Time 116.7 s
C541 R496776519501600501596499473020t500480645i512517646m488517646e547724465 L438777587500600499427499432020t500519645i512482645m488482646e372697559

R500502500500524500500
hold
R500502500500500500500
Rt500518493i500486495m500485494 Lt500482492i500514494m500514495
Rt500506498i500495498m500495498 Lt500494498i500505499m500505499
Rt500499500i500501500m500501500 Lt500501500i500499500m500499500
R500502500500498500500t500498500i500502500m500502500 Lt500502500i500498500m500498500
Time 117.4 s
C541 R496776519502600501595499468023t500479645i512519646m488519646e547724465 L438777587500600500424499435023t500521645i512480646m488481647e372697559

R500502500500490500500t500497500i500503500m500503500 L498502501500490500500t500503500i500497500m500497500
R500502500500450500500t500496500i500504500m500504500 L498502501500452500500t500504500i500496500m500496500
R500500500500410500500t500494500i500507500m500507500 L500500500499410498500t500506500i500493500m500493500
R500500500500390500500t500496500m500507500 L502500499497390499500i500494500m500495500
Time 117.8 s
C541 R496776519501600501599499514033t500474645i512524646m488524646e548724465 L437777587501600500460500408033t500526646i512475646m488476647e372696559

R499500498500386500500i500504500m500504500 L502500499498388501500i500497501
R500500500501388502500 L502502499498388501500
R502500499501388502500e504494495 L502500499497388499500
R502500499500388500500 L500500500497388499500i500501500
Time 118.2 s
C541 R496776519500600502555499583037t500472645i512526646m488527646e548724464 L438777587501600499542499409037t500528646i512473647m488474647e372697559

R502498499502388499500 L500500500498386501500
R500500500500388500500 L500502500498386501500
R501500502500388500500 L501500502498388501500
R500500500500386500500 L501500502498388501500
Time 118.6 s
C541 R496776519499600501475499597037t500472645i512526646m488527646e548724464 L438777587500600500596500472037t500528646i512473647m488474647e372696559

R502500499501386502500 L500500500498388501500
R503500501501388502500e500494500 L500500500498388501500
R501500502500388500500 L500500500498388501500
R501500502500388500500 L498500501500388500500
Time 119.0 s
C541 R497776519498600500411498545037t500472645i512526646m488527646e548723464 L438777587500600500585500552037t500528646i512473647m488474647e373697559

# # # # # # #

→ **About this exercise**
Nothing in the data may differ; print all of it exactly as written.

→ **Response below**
Time 116.7 s
C541 R496776519501600501596499473020t500480645i512517646m488517646e547724465 L438777587500600499427499432020t500519645i512482645m488482646e372697559

R500502500500524500500
hold
R500502500500500500500
Rt500518493i500486495m500485494 Lt500482492i500514494m500514495
Rt500506498i500495498m500495498 Lt500494498i500505499m500505499
Rt500499500i500501500m500501500 Lt500501500i500499500m500499500
R500502500500498500500t500498500i500502500m500502500 Lt500502500i500498500m500498500
Time 117.4 s
C541 R496776519502600501595499468023t500479645i512519646m488519646e547724465 L438777587500600500424499435023t500521645i512480646m488481647e372697559

R500502500500490500500t500497500i500503500m500503500 L498502501500490500500t500503500i500497500m500497500
R500502500500450500500t500496500i500504500m500504500 L498502501500452500500t500504500i500496500m500496500
R500500500500410500500t500494500i500507500m500507500 L500500500499410498500t500506500i500493500m500493500
R500500500500390500500t500496500m500507500 L502500499497390499500i500494500m500495500
Time 117.8 s
C541 R496776519501600501599499514033t500474645i512524646m488524646e548724465 L437777587501600500460500408033t500526646i512475646m488476647e372696559

R499500498500386500500i500504500m500504500 L502500499498388501500i500497501
R500500500501388502500 L502502499498388501500
R502500499501388502500e504494495 L502500499497388499500
R502500499500388500500 L500500500497388499500i500501500
Time 118.2 s
C541 R496776519500600502555499583037t500472645i512526646m488527646e548724464 L438777587501600499542499409037t500528646i512473647m488474647e372697559

R502498499502388499500 L500500500498386501500
R500500500500388500500 L500502500498386501500
R501500502500388500500 L501500502498388501500
R500500500500386500500 L501500502498388501500
Time 118.6 s
C541 R496776519499600501475499597037t500472645i512526646m488527646e548724464 L438777587500600500596500472037t500528646i512473647m488474647e372696559

R502500499501386502500 L500500500498388501500
R503500501501388502500e500494500 L500500500498388501500
R501500502500388500500 L500500500498388501500
R501500502500388500500 L498500501500388500500
Time 119.0 s
C541 R497776519498600500411498545037t500472645i512526646m488527646e548723464 L438777587500600500585500552037t500528646i512473647m488474647e373697559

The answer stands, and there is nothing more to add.